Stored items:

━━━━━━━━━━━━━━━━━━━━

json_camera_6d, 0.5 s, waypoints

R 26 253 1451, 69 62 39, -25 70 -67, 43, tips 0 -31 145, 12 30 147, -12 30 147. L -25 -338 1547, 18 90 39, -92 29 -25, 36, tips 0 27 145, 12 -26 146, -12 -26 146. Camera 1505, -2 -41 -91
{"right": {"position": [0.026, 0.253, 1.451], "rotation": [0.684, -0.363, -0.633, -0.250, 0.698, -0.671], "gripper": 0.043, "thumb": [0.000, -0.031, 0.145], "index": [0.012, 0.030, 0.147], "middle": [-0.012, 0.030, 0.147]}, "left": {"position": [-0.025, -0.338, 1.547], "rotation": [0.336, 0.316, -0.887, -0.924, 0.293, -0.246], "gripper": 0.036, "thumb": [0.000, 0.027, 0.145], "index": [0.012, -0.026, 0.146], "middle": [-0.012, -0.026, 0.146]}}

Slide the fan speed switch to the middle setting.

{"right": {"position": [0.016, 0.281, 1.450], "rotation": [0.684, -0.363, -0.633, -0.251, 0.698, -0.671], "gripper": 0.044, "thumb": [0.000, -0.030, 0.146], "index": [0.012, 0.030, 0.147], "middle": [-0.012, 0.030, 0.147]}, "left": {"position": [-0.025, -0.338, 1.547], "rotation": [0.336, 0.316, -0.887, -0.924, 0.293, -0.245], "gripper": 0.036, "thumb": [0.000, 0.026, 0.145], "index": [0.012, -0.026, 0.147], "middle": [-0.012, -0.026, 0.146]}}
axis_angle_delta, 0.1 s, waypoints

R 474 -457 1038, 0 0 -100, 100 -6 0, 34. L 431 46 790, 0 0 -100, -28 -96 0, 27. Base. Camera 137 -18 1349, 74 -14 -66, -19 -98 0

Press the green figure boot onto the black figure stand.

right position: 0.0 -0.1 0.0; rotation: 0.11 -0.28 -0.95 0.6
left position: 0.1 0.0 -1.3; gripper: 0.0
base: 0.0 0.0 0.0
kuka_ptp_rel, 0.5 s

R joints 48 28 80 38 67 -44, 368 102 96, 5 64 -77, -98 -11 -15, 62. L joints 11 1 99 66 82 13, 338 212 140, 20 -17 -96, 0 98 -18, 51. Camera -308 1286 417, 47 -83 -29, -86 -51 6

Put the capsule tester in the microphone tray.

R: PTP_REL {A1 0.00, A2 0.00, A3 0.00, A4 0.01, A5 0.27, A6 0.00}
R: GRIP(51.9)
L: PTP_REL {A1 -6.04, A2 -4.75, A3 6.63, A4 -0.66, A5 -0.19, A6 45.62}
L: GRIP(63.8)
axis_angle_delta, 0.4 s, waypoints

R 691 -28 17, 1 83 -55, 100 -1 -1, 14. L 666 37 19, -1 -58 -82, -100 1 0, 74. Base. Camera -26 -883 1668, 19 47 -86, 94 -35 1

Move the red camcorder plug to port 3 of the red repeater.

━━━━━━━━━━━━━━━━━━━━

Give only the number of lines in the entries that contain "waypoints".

3